“這麼說,老八不用穿女裝了?”蘇青染轉眸看向一身粉嫩的君輕塵。
“可以這樣說。”
君輕塵看着身前的二人,憤憤扯開腰帶,“我恨你們!”
不過,不用穿女裝去花樓賣身,他還是高興的!
“已經打草驚蛇了,我們現在怎麼辦?”蘇青染皺了眉。
他們本來是瞧瞧來瀘州,想要暗中調查醉傾城的事情,誰知道這麼快就被君輕夜得了消息。
“敲山震虎。”君輕寒輕啓薄脣。
君輕塵驚訝,“四哥,你要親自去醉傾城?”
他說完幽幽看向蘇青染,“你去逛青樓,不怕四嫂生氣麼?”
“我不去,你去。”君輕寒淡淡開口。
“我?”君輕塵不可置信的指着自己。
“嗯。”君輕寒頷首。
……
醉傾城。
夜色朦朧,燈火通明。
白天瀘州最繁華的是雨前街,而到了晚上,醉傾城便是最熱鬧的地方。
這裡有美酒,更有佳人。
輕歌曼舞,香幔飄飄,猶如人間仙境,然而卻是瀘州最有名的銷金窟。
“大爺,進來看看嘛……”
“爺,您裡面請……”
幾個穿着單薄的女子在凜凜冷風中不斷揮着手中的帕子,招攬客人。
不知是這幾個姑娘太過吸引視線,還是醉傾城名氣夠大,客人絡繹不絕。
雖然外面天冷風大,但是在醉傾城內卻溫暖舒適。
剛一進去,一股暖風便將人包裹,與之而來的是一股濃而不豔、豔而不俗的胭脂清香。
“咳咳……”
聽到一聲輕咳,有人朝入門處看去,很快便有驚訝聲,“那人戴着的鐵面具好眼熟。

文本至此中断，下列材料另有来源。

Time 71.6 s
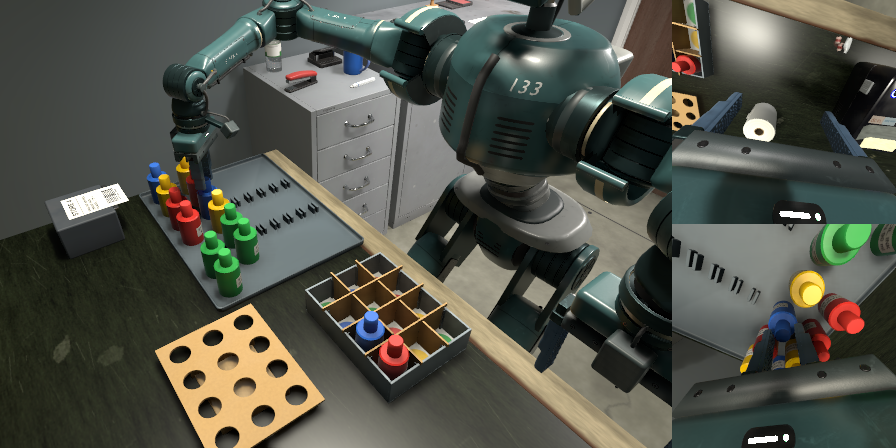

”
“我也覺得眼熟,似乎有誰戴過……”
“那是大理寺卿慕容小侯爺長戴的面具,這人該不會是……”
大堂內的人正議論時,一位風韻猶存的女子便扭着略顯臃腫的腰肢走了過來,“這位客官,敢問您是?”
“怎麼,認不出本侯麼?”
“哎呦,沒想到竟然還真的是聞名天下的慕容小侯爺,失敬失敬……”鴇母揮着帕子,眼底劃過驚訝,小心試探着,“不知小侯爺來我們醉傾城是查案呢,還是……找樂子?”
“你覺得呢?”
鴇母瞬間明白了,頓時笑得合不攏嘴,“小侯爺,您裡面請,我們醉傾城的姑娘個個貌美如花,定然會好好服侍小侯爺您的。”
“叫你們花魁來。”
“好好好,玉娘這就叫雪櫻姑娘過來陪您,您二樓請。”
看着玉娘離開,他叫住了她,“記得準備一桌好酒菜。”
“小侯爺您就放心吧,玉娘都會照辦的。”
……
二樓。
玉娘匆匆進了花魁雪櫻的香閣,臉色凝重,“雪櫻,慕容小侯爺來了!”
“慕容澈來了?”女子皺起黛眉,眼底掠過驚訝。
“不錯,現在人就在二樓,他還指名讓你作陪。”
“這麼說他是來找樂子的?”雪櫻秋瞳暗斂,眼尾的淚痣嫵媚橫生。
玉娘點頭,“我覺得他今晚前來醉傾城一是讓我們放鬆警惕,二麼,就是親自來打探消息。”
“我去叫雪央。”
玉娘頷首,“既然他現在送上門來了,我們就要確保萬無一失。”
“我明白。”雪櫻亦是一臉凝重朝隔壁香閣走去。
“叩叩叩……”敲了門,她直接推門而入,看着坐在梳妝檯前的女子,輕輕喚了聲,“雪央。”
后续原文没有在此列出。